23 December 2024

Investing.com – In its “Global Consumer Outlook 2025” report released on Monday, RBC Capital Markets identified the significant challenges and opportunities shaping global consumer markets.

Drawing on views across regions and sectors, the report underscores the key trends and themes expected to impact consumer behavior and retail performance in the coming year.

A challenging consumer landscape

RBC analysts highlight the financial pressures faced by global consumers due to rising inflation, rising interest rates and unemployment. These factors are expected to impact consumer fundamentals at least through the first half of 2025

The report also indicates a marked shift in consumer behavior towards value-seeking strategies, such as reducing basket sizes, increasing reliance on private labels, and preference for discount retail channels.
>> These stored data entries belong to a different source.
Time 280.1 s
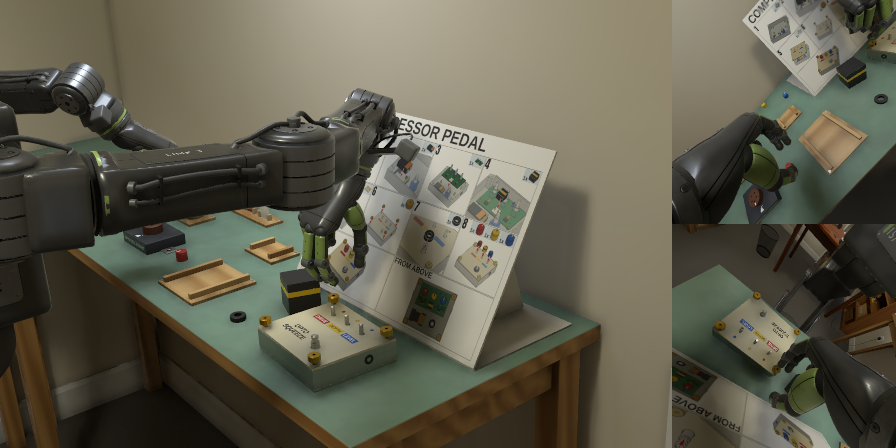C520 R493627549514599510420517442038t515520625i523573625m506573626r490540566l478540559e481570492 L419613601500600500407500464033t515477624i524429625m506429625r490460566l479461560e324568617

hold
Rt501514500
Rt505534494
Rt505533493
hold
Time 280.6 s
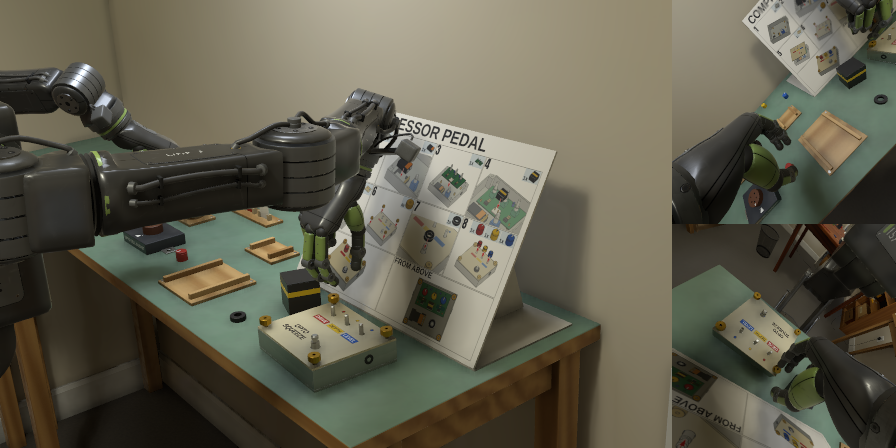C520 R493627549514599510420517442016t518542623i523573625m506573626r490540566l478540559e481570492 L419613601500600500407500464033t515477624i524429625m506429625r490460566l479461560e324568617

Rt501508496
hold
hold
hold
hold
Luxury spending appears weak, as consumers gravitate towards higher-value restaurant options and dining at home.

Regional and global topics

While consumer trends vary by geographic region, several universal themes emerge:

1) As inflationary pressures ease, volume and unit growth are expected to lead to relative stock outperformance.

“Our global team’s view is that organic growth will be more volume-based next year as inflation/pricing capacity fades and promotional spending increases due to a challenging consumer environment,” RBC analysts noted.
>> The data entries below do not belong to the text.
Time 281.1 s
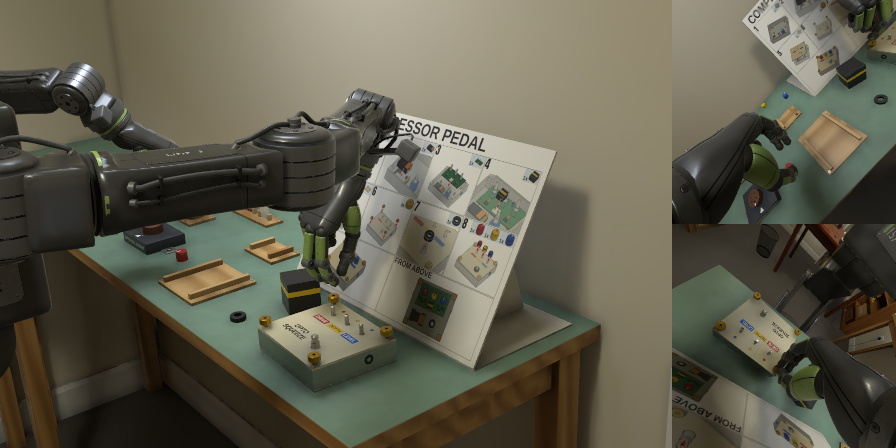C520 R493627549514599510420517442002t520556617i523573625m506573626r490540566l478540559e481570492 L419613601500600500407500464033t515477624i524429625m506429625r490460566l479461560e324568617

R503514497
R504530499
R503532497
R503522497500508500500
2) RBC notes that with the US elections over, attention has turned to the potential political impacts of a second Trump administration. A major concern is the imposition of new tariffs, which could create significant regulatory challenges.

Companies are already exploring cost-mitigation strategies, such as enhancing productivity and adjusting prices. However, analysts warn that these cost pressures are likely to be passed on to consumers, which could hinder growth and exacerbate inflationary pressures.

3Trade policies, such as tariffs proposed by the Trump administration, and geopolitical risks in regions such as China and Europe, pose challenges. The report highlights concerns about slowing growth in Latin America and potential currency fluctuations affecting performance.

4) Rising costs, moderate demand, and foreign exchange rate fluctuations are likely to challenge profitability.

“We believe 2025 will be another year of balancing margin dynamics including moderate demand, subdued volumes, slowing pricing and FX benefits, higher/lower commodity costs, increased promotional environment, need to increase marketing spend, and normalizing flexibility,” the analysts said. “. .

5Despite expectations of gradual improvement, consumer sentiment and spending in China remain weak. Structural changes, such as the growing preference for second-hand goods and alternative retail platforms, indicate a shift in consumer preferences.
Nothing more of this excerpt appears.